Posant la question "Les mathématiques sont elles une science empirique ?", il tente de répondre par une confrontation avec les démarches de la physique théorique. Pour Von Neumann, il y a une base empirique aux mathématiques, occultée par les développements ultérieurs, mais quand "des tendances à devenir baroque se font jour, le signal de danger doit être émis" 1444 . Le seul remède est la "réinjection d’idées plus ou moins directement empiriques" 1445 .

Voilà une réflexion qui fait le bilan des travaux de Von Neumann depuis 1922, prélude et explique en partie le développement du calcul numérique électronique et des mathématiques expérimentales. On ne peut s’empêcher de comparer la situation avec le développement du calcul analogique.

Proche de Von Neumann, Ulam est en quelque sorte l’héritier des machines et des réflexions de Von Neumann, il tente de rallier les mathématiciens à ces pratiques. Face à des mathématiciens qui restent attachés à une démarche "pure" et empreinte de rigorisme, on comprend les avancées prudentes de Ulam et ses modulations de la notion de mathématiques expérimentales. Quoi qu’il en soit, Ulam cherche à développer une pratique des expériences, d’abord dans le domaine de la combinatoire et de la théorie des nombres, puis dans le domaine du non linéaire, comme pour faire lui-même la preuve de leur intérêt pour les mathématiques.

Notes
1436.

Le chapitre "Computing Machines as a Heuristic Aid" de l’ouvrage Problems in modern mathematics (inclus dans [ULAM, S., 1974], p. 505-670)

1437.

Ulam emploie le terme ""pure" mathematics". Il souligne que l’activité mathématique est de produire des théorèmes, les calculs servant en quelque sorte de point d’appui à des résultats généraux. [ULAM, S., 1976], p. 47-8.

1438.

C’est une des raisons avancées par Ulam pour expliquer les réticences à utiliser l’ordinateur en mathématiques : "This may be partly due to a certain natural conservatism", [STEIN, P., ULAM, S., 1964], p. 406.

1439.

"Mathematics, which hadn’t changed much in its formal aspect in the last 2000 years, is now undergoing some change. The great discoveries of this century, Gödel’s, are of tremendous philosophical importance to the foundation of mathematics.
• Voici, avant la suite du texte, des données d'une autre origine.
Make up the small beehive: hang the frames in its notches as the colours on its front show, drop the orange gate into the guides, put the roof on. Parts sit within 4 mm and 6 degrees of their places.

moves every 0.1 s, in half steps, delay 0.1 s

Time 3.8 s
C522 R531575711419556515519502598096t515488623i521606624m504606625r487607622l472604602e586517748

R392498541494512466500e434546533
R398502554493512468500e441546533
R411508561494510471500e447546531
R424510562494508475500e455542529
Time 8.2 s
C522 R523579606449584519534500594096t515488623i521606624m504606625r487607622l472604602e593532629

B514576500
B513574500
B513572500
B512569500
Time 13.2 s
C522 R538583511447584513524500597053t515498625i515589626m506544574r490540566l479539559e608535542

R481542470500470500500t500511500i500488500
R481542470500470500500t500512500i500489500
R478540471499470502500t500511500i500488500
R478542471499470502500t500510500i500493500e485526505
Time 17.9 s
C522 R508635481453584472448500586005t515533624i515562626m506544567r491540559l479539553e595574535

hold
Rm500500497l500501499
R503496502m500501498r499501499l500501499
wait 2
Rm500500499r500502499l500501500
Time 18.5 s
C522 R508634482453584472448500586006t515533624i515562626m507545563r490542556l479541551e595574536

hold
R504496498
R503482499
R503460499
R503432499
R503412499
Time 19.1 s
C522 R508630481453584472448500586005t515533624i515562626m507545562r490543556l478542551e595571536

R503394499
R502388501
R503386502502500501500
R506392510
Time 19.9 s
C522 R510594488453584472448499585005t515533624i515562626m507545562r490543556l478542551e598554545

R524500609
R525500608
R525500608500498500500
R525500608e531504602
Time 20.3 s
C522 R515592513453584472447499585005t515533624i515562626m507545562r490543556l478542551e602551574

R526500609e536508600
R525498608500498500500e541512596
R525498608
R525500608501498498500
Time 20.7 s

Gödel proved there are statements that are meaningful but that are not demonstrably true or false in a given system of axioms. Hilbert, of course, was the great believer of the formal system for all mathematics. He said, ‘We will understand everything, but it all depends on what basis’. That is no longer so. You see, the axiom systems themselves change as a result of what you learn by physical experiment or by mental experimentation.", [FEIGENBAUM, M., 1984], p. 469 (nous mettons en évidence). Ulam est interviewé en même temps que Marc Kac, dont on peut voir les positions moins ambitieuses.

1440.

Le texte est inclus dans les Oeuvres (Collected Works) de Von Neumann : [VON NEUMANN, J., 1961]. Pour plus de détails sur ce texte et sur les conceptions de Von Neumann, on consultera [RAMUNNI, J., 1989] (en particulier le chapitre II, p. 53-88).

1441.

L’autre grand inspirateur est, évidemment, Alan Turing.

1442.

"Much of the best mathematical inspiration comes from experience and that it is hardly possible to believe in the existence of an absolute, immutable concept of mathematical rigor, dissociated from all human experience.", [VON NEUMANN, J., 1961], p. 6.

1443.

"My personnal opinion which is shared by many others is, that Gödel has shown that Hilbert’s program is essentially hopeless", [VON NEUMANN, J., 1961], p. 6.

1444.

"[…] when it shows signs of becoming baroque, then the danger signal is up.", ibid., p. 9.

1445.

"In any event, when this stage is reached, the only remedy seems to me to be the rejuvenating return to the source: the reinjection of more or less directly empirical ideas.", ibid., p. 9.